Smoke test near an air intake

Smoke tests reveal various air circulation patterns in the building. Upstairs, the air flows out through the open windows, while some rises to the roof. In the vicinity of the fans, the warm air is drawn downwards, creating a homogenized temperature, albeit with an increase in heat in the lower areas.

Fans in the vicinity of ovens generate air movement, but are not conducive to better heat dissipation. In some areas, biflow occurs, with warm air rising to the extraction loops and cooler air flowing to the furnaces. Thermal stratification phenomena also occur, separating zones of warm and cold air.

Thermal camera study of the site

The aim of this section is to highlight the main sources of thermal phenomena and the areas that are more or less dense with heat. Thermal camera analyses are used to map hot and cold zones in support of numerical studies.

Thermal camera around a 5-ton furnace

Thermal camera of a melting furnace

CFD simulation

What is CFD simulation?

Computational Fluid Dynamics (CFD) is a numerical approach to analyzing fluid flows in a given environment, particularly in building design. It provides information on air velocities, pressures and temperatures in and around building spaces. This method uses partial differential equations to numerically solve the phenomena, taking into account boundary conditions such as building aeraulics, internal heat gains and air-conditioning systems. CFD simulations are essential for optimizing the ventilation and air conditioning of large spaces, guaranteeing optimum comfort.

Partial differential equations require boundary conditions to be solved. These are established on the basis of on-site measurement data and information from the project manager. For a steady-state study in a space open to the outside, we need to define the characteristics of the walls (material, physical properties, viscosity, temperature) as well as those of the surfaces exposed to the outside (flow direction, velocity, pressure, temperature, surface coefficients). It’s crucial to guarantee computational stability when defining these conditions, as the equations are solved iteratively to get closer to the solution.

The code solver used approximates the equations at each mesh node, respecting the fundamental principles of physics (conservation of mass and energy). It uses the standard k-epsilon turbulence model, which solves for two variables: turbulent kinetic energy and the kinetic energy dissipation rate. This model is widely used in industrial and HVAC applications because of its good convergence speed and acceptable memory requirements. For thermoaerulic studies, the effect of radiative exchanges between walls, thermal conduction, thermal draught and gravity are taken into account. The studies are carried out on the whole building, without establishing a symmetry section.

3D site model

As part of the CFD study, the entire building was modeled to take into account the different aeraulic masks created by the site’s various modules.

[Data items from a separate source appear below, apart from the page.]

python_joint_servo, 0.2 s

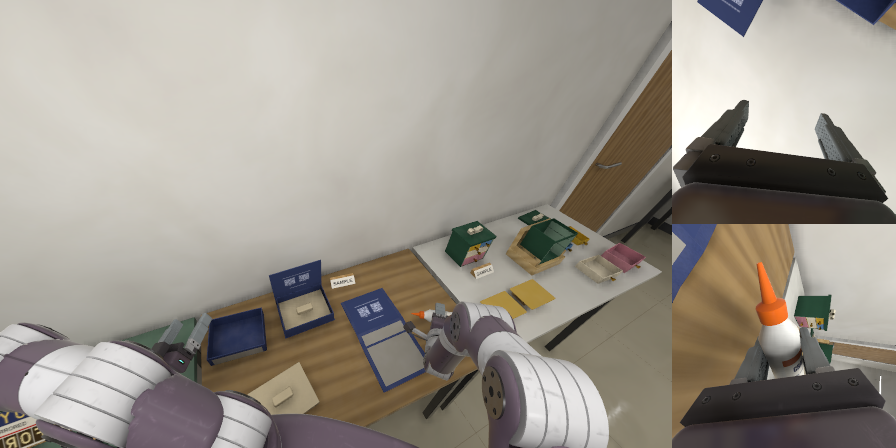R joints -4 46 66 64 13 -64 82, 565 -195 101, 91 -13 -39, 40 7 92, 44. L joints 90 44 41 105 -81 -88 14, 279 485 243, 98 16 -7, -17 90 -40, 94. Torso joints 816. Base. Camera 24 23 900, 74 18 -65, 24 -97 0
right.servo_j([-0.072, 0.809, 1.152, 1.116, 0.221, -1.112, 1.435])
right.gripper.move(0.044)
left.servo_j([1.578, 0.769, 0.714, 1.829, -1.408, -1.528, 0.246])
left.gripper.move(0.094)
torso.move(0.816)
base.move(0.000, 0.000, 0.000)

The furnaces and internal configuration of the melting building were modeled from site data, as were the fans and openings affecting air movement. The aim is to obtain an accurate representation of the complex air movements specific to these premises.

Simulation results

The aim of the studies was to highlight the thermal phenomena present on the site using two distinct scenarios: a baseline scenario with conditions similar to those of the audit, and another scenario with conditions allowing optimization of heat extraction.

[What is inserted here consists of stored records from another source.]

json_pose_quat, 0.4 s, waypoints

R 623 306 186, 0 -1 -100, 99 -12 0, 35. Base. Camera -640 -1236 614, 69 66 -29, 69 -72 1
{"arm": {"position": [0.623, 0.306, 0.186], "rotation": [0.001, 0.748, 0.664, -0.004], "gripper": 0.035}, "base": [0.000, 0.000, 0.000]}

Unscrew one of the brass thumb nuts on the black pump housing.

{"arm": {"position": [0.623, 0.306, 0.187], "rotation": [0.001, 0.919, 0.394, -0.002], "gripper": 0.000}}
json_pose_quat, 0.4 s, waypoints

The audit revealed a lack of thermal rise on the first floor, in contrast to the second floor where furnaces and mold preheating generate high temperatures.
It also revealed a lack of air extraction under the roof, preventing efficient heat removal.

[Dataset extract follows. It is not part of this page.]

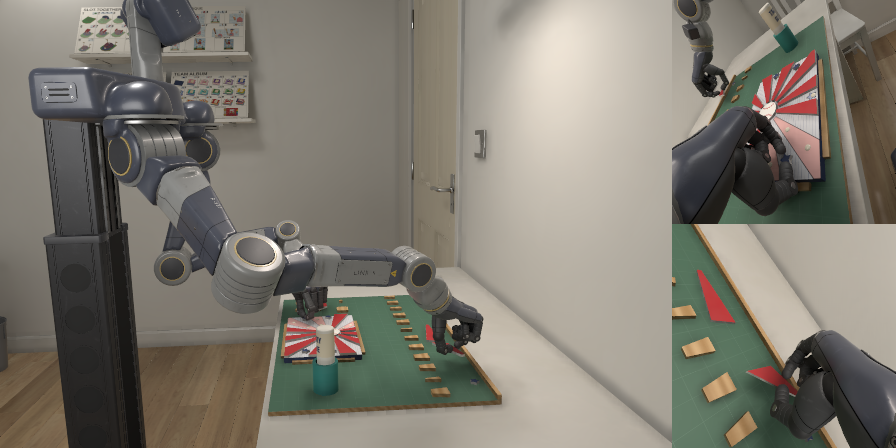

An insulation study was carried out, recommending a suitable thickness of insulation.
However, interior temperature depends more on air movement and heat sources than on insulation.

The first scenario showed similarities with the audit, revealing separate air masses due to insufficient roof extraction.

The second scenario implemented new rooftop extraction systems and stopped fans, significantly improving heat extraction, reducing heat diffusion and improving air quality.
However, hotter zones remained around heat sources, suggesting a possible increase in the number of extraction systems.